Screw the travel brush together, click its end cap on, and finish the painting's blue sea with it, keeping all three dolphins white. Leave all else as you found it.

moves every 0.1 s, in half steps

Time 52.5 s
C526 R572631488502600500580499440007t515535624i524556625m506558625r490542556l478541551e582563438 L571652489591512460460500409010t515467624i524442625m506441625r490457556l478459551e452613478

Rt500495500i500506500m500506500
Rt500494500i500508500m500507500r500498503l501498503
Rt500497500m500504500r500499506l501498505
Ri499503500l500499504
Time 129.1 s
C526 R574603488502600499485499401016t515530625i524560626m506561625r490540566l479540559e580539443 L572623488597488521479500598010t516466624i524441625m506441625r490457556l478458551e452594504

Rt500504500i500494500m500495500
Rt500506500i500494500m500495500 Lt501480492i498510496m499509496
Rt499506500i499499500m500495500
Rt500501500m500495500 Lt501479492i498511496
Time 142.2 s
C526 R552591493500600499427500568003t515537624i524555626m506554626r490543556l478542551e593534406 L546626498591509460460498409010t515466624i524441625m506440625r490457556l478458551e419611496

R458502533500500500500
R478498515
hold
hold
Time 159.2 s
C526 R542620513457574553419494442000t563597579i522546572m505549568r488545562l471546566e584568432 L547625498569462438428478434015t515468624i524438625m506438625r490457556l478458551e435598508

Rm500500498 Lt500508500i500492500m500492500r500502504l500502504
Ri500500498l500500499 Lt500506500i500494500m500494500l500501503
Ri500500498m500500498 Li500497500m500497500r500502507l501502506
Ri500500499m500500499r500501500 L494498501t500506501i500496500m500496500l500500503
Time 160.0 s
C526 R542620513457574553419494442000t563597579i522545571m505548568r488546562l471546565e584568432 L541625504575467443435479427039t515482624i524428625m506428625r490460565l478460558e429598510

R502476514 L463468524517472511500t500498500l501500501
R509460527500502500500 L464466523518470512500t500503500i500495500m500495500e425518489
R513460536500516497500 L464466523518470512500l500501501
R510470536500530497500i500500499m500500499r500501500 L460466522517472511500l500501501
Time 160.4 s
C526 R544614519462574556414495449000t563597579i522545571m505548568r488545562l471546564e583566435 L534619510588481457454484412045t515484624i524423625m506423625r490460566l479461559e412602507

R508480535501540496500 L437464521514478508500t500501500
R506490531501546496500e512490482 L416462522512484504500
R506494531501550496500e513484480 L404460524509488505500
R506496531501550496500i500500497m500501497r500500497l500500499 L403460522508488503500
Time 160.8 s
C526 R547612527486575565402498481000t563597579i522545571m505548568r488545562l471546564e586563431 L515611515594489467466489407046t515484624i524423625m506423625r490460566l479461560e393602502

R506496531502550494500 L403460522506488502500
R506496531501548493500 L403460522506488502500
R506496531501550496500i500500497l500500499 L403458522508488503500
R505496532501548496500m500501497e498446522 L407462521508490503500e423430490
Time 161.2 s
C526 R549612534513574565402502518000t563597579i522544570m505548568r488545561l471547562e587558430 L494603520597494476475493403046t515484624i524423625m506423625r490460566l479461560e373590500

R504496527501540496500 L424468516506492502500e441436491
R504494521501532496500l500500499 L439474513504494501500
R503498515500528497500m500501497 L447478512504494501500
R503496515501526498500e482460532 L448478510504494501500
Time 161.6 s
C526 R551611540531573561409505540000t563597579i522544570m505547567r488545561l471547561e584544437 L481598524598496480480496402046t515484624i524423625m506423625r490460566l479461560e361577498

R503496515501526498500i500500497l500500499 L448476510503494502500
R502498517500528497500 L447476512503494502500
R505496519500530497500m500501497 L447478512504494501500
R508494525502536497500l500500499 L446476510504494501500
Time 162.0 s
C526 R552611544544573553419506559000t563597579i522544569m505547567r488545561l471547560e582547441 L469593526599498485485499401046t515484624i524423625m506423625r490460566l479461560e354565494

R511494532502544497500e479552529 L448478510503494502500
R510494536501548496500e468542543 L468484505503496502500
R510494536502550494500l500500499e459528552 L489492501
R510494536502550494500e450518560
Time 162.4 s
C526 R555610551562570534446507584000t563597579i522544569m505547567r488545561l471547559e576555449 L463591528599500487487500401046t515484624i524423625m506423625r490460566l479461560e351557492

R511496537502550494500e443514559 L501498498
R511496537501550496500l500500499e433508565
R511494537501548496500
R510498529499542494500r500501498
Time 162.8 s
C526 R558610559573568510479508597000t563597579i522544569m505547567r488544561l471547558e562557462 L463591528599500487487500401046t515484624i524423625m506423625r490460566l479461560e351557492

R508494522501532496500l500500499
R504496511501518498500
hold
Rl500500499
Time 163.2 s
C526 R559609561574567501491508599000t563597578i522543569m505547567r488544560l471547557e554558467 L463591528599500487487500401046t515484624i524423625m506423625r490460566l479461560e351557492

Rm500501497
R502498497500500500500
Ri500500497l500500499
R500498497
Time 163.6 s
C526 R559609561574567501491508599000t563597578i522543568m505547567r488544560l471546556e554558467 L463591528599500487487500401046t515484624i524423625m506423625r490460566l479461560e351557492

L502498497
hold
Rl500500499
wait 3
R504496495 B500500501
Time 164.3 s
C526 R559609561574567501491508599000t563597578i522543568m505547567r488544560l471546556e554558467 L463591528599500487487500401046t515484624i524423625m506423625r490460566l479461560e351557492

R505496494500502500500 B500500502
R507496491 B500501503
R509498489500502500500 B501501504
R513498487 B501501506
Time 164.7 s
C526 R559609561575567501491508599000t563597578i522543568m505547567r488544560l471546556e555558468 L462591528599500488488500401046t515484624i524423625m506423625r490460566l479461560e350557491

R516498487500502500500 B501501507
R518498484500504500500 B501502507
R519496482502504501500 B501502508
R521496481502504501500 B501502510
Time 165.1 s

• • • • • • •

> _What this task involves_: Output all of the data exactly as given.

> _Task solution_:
Screw the travel brush together, click its end cap on, and finish the painting's blue sea with it, keeping all three dolphins white. Leave all else as you found it.

moves every 0.1 s, in half steps

Time 52.5 s
C526 R572631488502600500580499440007t515535624i524556625m506558625r490542556l478541551e582563438 L571652489591512460460500409010t515467624i524442625m506441625r490457556l478459551e452613478

Rt500495500i500506500m500506500
Rt500494500i500508500m500507500r500498503l501498503
Rt500497500m500504500r500499506l501498505
Ri499503500l500499504
Time 129.1 s
C526 R574603488502600499485499401016t515530625i524560626m506561625r490540566l479540559e580539443 L572623488597488521479500598010t516466624i524441625m506441625r490457556l478458551e452594504

Rt500504500i500494500m500495500
Rt500506500i500494500m500495500 Lt501480492i498510496m499509496
Rt499506500i499499500m500495500
Rt500501500m500495500 Lt501479492i498511496
Time 142.2 s
C526 R552591493500600499427500568003t515537624i524555626m506554626r490543556l478542551e593534406 L546626498591509460460498409010t515466624i524441625m506440625r490457556l478458551e419611496

R458502533500500500500
R478498515
hold
hold
Time 159.2 s
C526 R542620513457574553419494442000t563597579i522546572m505549568r488545562l471546566e584568432 L547625498569462438428478434015t515468624i524438625m506438625r490457556l478458551e435598508

Rm500500498 Lt500508500i500492500m500492500r500502504l500502504
Ri500500498l500500499 Lt500506500i500494500m500494500l500501503
Ri500500498m500500498 Li500497500m500497500r500502507l501502506
Ri500500499m500500499r500501500 L494498501t500506501i500496500m500496500l500500503
Time 160.0 s
C526 R542620513457574553419494442000t563597579i522545571m505548568r488546562l471546565e584568432 L541625504575467443435479427039t515482624i524428625m506428625r490460565l478460558e429598510

R502476514 L463468524517472511500t500498500l501500501
R509460527500502500500 L464466523518470512500t500503500i500495500m500495500e425518489
R513460536500516497500 L464466523518470512500l500501501
R510470536500530497500i500500499m500500499r500501500 L460466522517472511500l500501501
Time 160.4 s
C526 R544614519462574556414495449000t563597579i522545571m505548568r488545562l471546564e583566435 L534619510588481457454484412045t515484624i524423625m506423625r490460566l479461559e412602507

R508480535501540496500 L437464521514478508500t500501500
R506490531501546496500e512490482 L416462522512484504500
R506494531501550496500e513484480 L404460524509488505500
R506496531501550496500i500500497m500501497r500500497l500500499 L403460522508488503500
Time 160.8 s
C526 R547612527486575565402498481000t563597579i522545571m505548568r488545562l471546564e586563431 L515611515594489467466489407046t515484624i524423625m506423625r490460566l479461560e393602502

R506496531502550494500 L403460522506488502500
R506496531501548493500 L403460522506488502500
R506496531501550496500i500500497l500500499 L403458522508488503500
R505496532501548496500m500501497e498446522 L407462521508490503500e423430490
Time 161.2 s
C526 R549612534513574565402502518000t563597579i522544570m505548568r488545561l471547562e587558430 L494603520597494476475493403046t515484624i524423625m506423625r490460566l479461560e373590500

R504496527501540496500 L424468516506492502500e441436491
R504494521501532496500l500500499 L439474513504494501500
R503498515500528497500m500501497 L447478512504494501500
R503496515501526498500e482460532 L448478510504494501500
Time 161.6 s
C526 R551611540531573561409505540000t563597579i522544570m505547567r488545561l471547561e584544437 L481598524598496480480496402046t515484624i524423625m506423625r490460566l479461560e361577498

R503496515501526498500i500500497l500500499 L448476510503494502500
R502498517500528497500 L447476512503494502500
R505496519500530497500m500501497 L447478512504494501500
R508494525502536497500l500500499 L446476510504494501500
Time 162.0 s
C526 R552611544544573553419506559000t563597579i522544569m505547567r488545561l471547560e582547441 L469593526599498485485499401046t515484624i524423625m506423625r490460566l479461560e354565494

R511494532502544497500e479552529 L448478510503494502500
R510494536501548496500e468542543 L468484505503496502500
R510494536502550494500l500500499e459528552 L489492501
R510494536502550494500e450518560
Time 162.4 s
C526 R555610551562570534446507584000t563597579i522544569m505547567r488545561l471547559e576555449 L463591528599500487487500401046t515484624i524423625m506423625r490460566l479461560e351557492

R511496537502550494500e443514559 L501498498
R511496537501550496500l500500499e433508565
R511494537501548496500
R510498529499542494500r500501498
Time 162.8 s
C526 R558610559573568510479508597000t563597579i522544569m505547567r488544561l471547558e562557462 L463591528599500487487500401046t515484624i524423625m506423625r490460566l479461560e351557492

R508494522501532496500l500500499
R504496511501518498500
hold
Rl500500499
Time 163.2 s
C526 R559609561574567501491508599000t563597578i522543569m505547567r488544560l471547557e554558467 L463591528599500487487500401046t515484624i524423625m506423625r490460566l479461560e351557492

Rm500501497
R502498497500500500500
Ri500500497l500500499
R500498497
Time 163.6 s
C526 R559609561574567501491508599000t563597578i522543568m505547567r488544560l471546556e554558467 L463591528599500487487500401046t515484624i524423625m506423625r490460566l479461560e351557492

L502498497
hold
Rl500500499
wait 3
R504496495 B500500501
Time 164.3 s
C526 R559609561574567501491508599000t563597578i522543568m505547567r488544560l471546556e554558467 L463591528599500487487500401046t515484624i524423625m506423625r490460566l479461560e351557492

R505496494500502500500 B500500502
R507496491 B500501503
R509498489500502500500 B501501504
R513498487 B501501506
Time 164.7 s
C526 R559609561575567501491508599000t563597578i522543568m505547567r488544560l471546556e555558468 L462591528599500488488500401046t515484624i524423625m506423625r490460566l479461560e350557491

R516498487500502500500 B501501507
R518498484500504500500 B501502507
R519496482502504501500 B501502508
R521496481502504501500 B501502510
Time 165.1 s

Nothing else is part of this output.